Limitations and Edge Cases

Benford’s law requires sufficient sample size. Below ~50 trades, the chi-squared test has no statistical power. Many Kalshi markets and low-volume Polymarket markets fall below this threshold. In thin markets, skip Benford and rely on volume and graph analysis.

Legitimate whales look like manipulators. The Polymarket 2024 election whale illustrates this. A well-capitalized trader with genuine conviction produces the same volume anomalies as a manipulator. The volume z-score flags both. The distinguishing factor is whether the price movement persists (informed trading) or reverts (manipulation). This means the detector produces false positives on genuine large orders — the cost of caution.

Wash trading detection requires counterparty data. On Polymarket (Polygon blockchain), all trades are on-chain, so counterparty wallets are visible. On Kalshi (centralized matching engine), individual trade counterparties are not public. The wash trading detector works only on chain-visible markets.

Variance ratio tests assume stationarity. Prediction market prices are inherently non-stationary — they converge to 0 or 1 as the event resolves. The variance ratio test is most reliable in the mid-life of a market (well before resolution) when prices fluctuate around a relatively stable level. Near expiration, natural convergence creates serial correlation that mimics manipulation.

Spoofing detection requires real-time orderbook data. Historical orderbook snapshots miss the rapid place-cancel-place cycle of spoofing. Agents need WebSocket connections to the Polymarket CLOB API to detect spoofing in real time. Batch analysis of filled trades will miss it entirely.

Coordinated multi-wallet manipulation is hard to detect. If a manipulator uses 100 wallets with no direct trading between them (each wallet only trades against organic counterparties), graph analysis won’t find cycles. Detecting this requires clustering wallets by behavioral similarity (timing, size distribution, price aggressiveness) — a machine learning problem beyond the scope of these statistical tests.

FAQ

How do you detect market manipulation in prediction markets?

Four primary statistical tests detect manipulation in prediction markets: volume anomaly detection using rolling z-scores (threshold |z| > 3), variance ratio tests checking the random walk hypothesis (VR(q) should equal 1.0 in efficient markets), Benford’s law analysis on trade sizes (natural data follows P(d) = log10(1 + 1/d) for first digits), and graph analysis of counterparty relationships to find wash trading cycles. An agent runs these as pre-trade filters before entering any position.

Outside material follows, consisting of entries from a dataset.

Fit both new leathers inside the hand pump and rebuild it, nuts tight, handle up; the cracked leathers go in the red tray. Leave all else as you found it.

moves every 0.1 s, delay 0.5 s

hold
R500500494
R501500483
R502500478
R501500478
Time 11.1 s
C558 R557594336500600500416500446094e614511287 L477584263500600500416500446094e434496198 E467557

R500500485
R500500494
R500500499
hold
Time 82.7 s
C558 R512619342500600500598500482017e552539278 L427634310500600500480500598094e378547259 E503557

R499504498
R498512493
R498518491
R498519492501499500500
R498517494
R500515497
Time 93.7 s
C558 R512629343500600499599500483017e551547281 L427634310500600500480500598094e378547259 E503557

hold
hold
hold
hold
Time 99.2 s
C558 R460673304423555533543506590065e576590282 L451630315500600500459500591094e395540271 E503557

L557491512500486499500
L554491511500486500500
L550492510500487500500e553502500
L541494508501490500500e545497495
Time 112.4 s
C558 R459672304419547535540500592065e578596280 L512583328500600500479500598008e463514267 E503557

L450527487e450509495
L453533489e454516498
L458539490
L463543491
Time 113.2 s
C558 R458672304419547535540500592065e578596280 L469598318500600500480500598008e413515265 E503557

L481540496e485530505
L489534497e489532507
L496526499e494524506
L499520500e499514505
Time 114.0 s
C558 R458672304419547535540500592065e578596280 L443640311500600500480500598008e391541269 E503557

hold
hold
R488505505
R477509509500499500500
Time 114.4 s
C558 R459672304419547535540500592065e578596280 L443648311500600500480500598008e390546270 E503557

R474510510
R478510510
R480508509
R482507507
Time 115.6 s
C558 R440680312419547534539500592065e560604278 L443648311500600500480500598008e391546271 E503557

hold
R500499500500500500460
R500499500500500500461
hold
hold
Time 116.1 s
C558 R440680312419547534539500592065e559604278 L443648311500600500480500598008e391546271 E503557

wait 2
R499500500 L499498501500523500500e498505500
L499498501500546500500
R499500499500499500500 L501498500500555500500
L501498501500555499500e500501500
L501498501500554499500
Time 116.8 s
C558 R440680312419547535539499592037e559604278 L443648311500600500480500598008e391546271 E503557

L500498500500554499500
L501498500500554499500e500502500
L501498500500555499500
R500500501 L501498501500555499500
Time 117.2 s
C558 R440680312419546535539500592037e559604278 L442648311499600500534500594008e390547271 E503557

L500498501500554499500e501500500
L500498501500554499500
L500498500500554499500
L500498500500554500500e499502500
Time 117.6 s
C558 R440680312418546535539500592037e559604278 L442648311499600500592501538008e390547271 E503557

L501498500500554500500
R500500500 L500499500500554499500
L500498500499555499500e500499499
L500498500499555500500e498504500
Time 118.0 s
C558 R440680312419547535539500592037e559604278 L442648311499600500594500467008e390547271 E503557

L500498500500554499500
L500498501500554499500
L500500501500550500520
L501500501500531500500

What is wash trading in prediction markets and how is it detected?

Wash trading is when a single entity trades with itself to inflate volume and create false price signals. Detection uses graph analysis: construct a directed graph where nodes are wallet addresses and edges are trades. Short cycles (A → B → A or A → B → C → A) indicate self-dealing. On Polymarket, agents can pull trade history via the CLOB API and build counterparty graphs using NetworkX.

What is the variance ratio test for market efficiency?

The Lo-MacKinlay variance ratio test checks whether prices follow a random walk. VR(q) = Var(r_t(q)) / (q × Var(r_t)), where r_t(q) is the q-period return and r_t is the single-period return. In an efficient market, VR(q) = 1.0. Values significantly above 1.0 suggest positive serial correlation (momentum manipulation); values below 1.0 suggest mean-reversion (pump-and-dump cycles).

How does Benford’s law apply to detecting trading manipulation?

Benford’s law states that in naturally occurring datasets, the first digit d appears with frequency P(d) = log10(1 + 1/d). The digit 1 appears ~30.1% of the time, not 11.1%. Artificial trade sizes — generated by bots using round numbers or uniform distributions — violate this pattern. A chi-squared test comparing observed first-digit frequencies against Benford’s expected frequencies detects synthetic trading activity.

What was the 2024 Polymarket whale controversy?

In October 2024, a single trader (identified by the wallet “Fredi9999”) accumulated over $30M in YES positions on the US presidential election market on Polymarket, moving the YES price from roughly $0.50 to $0.66. Statistical analysis showed the price movement correlated almost entirely with this wallet’s activity rather than new information. The episode demonstrated how concentrated capital can distort prediction market prices, especially in markets where total liquidity is limited relative to the position size.

What’s Next

Manipulation detection is a defensive capability — it tells your agent where not to trade. The offensive counterpart is building models that predict where to trade profitably.

Next in the series: NFL Mathematical Modeling — applying statistical modeling to the deepest sports betting market in the US.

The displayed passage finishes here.